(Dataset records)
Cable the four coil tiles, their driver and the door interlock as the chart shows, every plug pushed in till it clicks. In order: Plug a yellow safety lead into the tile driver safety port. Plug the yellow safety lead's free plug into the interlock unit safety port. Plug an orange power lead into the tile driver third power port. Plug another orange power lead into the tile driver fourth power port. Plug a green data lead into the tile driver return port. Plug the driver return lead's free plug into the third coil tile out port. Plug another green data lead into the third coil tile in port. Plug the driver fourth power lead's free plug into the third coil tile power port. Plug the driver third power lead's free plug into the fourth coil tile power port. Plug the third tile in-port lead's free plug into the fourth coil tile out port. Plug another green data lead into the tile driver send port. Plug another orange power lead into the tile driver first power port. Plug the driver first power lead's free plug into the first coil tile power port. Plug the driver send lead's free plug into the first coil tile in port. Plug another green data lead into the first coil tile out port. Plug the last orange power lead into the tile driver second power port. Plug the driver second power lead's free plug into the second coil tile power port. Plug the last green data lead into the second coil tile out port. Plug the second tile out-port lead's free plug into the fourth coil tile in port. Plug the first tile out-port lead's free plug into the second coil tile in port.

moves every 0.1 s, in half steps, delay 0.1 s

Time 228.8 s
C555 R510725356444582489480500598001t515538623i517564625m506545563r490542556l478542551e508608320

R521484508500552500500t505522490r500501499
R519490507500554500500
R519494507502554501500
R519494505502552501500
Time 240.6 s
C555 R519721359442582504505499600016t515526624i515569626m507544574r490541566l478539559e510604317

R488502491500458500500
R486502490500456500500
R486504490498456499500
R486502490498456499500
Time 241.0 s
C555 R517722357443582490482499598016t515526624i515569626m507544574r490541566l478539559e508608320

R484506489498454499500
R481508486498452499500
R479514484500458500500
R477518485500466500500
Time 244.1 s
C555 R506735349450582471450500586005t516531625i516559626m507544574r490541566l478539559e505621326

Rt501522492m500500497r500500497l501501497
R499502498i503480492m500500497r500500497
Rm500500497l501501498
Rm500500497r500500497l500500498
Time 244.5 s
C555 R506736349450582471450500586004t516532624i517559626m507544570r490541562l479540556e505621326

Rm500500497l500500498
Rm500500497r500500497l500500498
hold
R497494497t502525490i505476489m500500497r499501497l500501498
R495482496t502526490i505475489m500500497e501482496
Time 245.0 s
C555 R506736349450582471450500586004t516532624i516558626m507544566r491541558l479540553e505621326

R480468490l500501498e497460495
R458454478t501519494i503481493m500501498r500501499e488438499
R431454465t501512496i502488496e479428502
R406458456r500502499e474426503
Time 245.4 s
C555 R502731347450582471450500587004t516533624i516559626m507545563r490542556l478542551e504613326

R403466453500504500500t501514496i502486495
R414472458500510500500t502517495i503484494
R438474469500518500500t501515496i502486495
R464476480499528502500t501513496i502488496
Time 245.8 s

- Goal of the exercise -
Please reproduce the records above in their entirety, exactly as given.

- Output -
Cable the four coil tiles, their driver and the door interlock as the chart shows, every plug pushed in till it clicks. In order: Plug a yellow safety lead into the tile driver safety port. Plug the yellow safety lead's free plug into the interlock unit safety port. Plug an orange power lead into the tile driver third power port. Plug another orange power lead into the tile driver fourth power port. Plug a green data lead into the tile driver return port. Plug the driver return lead's free plug into the third coil tile out port. Plug another green data lead into the third coil tile in port. Plug the driver fourth power lead's free plug into the third coil tile power port. Plug the driver third power lead's free plug into the fourth coil tile power port. Plug the third tile in-port lead's free plug into the fourth coil tile out port. Plug another green data lead into the tile driver send port. Plug another orange power lead into the tile driver first power port. Plug the driver first power lead's free plug into the first coil tile power port. Plug the driver send lead's free plug into the first coil tile in port. Plug another green data lead into the first coil tile out port. Plug the last orange power lead into the tile driver second power port. Plug the driver second power lead's free plug into the second coil tile power port. Plug the last green data lead into the second coil tile out port. Plug the second tile out-port lead's free plug into the fourth coil tile in port. Plug the first tile out-port lead's free plug into the second coil tile in port.

moves every 0.1 s, in half steps, delay 0.1 s

Time 228.8 s
C555 R510725356444582489480500598001t515538623i517564625m506545563r490542556l478542551e508608320

R521484508500552500500t505522490r500501499
R519490507500554500500
R519494507502554501500
R519494505502552501500
Time 240.6 s
C555 R519721359442582504505499600016t515526624i515569626m507544574r490541566l478539559e510604317

R488502491500458500500
R486502490500456500500
R486504490498456499500
R486502490498456499500
Time 241.0 s
C555 R517722357443582490482499598016t515526624i515569626m507544574r490541566l478539559e508608320

R484506489498454499500
R481508486498452499500
R479514484500458500500
R477518485500466500500
Time 244.1 s
C555 R506735349450582471450500586005t516531625i516559626m507544574r490541566l478539559e505621326

Rt501522492m500500497r500500497l501501497
R499502498i503480492m500500497r500500497
Rm500500497l501501498
Rm500500497r500500497l500500498
Time 244.5 s
C555 R506736349450582471450500586004t516532624i517559626m507544570r490541562l479540556e505621326

Rm500500497l500500498
Rm500500497r500500497l500500498
hold
R497494497t502525490i505476489m500500497r499501497l500501498
R495482496t502526490i505475489m500500497e501482496
Time 245.0 s
C555 R506736349450582471450500586004t516532624i516558626m507544566r491541558l479540553e505621326

R480468490l500501498e497460495
R458454478t501519494i503481493m500501498r500501499e488438499
R431454465t501512496i502488496e479428502
R406458456r500502499e474426503
Time 245.4 s
C555 R502731347450582471450500587004t516533624i516559626m507545563r490542556l478542551e504613326

R403466453500504500500t501514496i502486495
R414472458500510500500t502517495i503484494
R438474469500518500500t501515496i502486495
R464476480499528502500t501513496i502488496
Time 245.8 s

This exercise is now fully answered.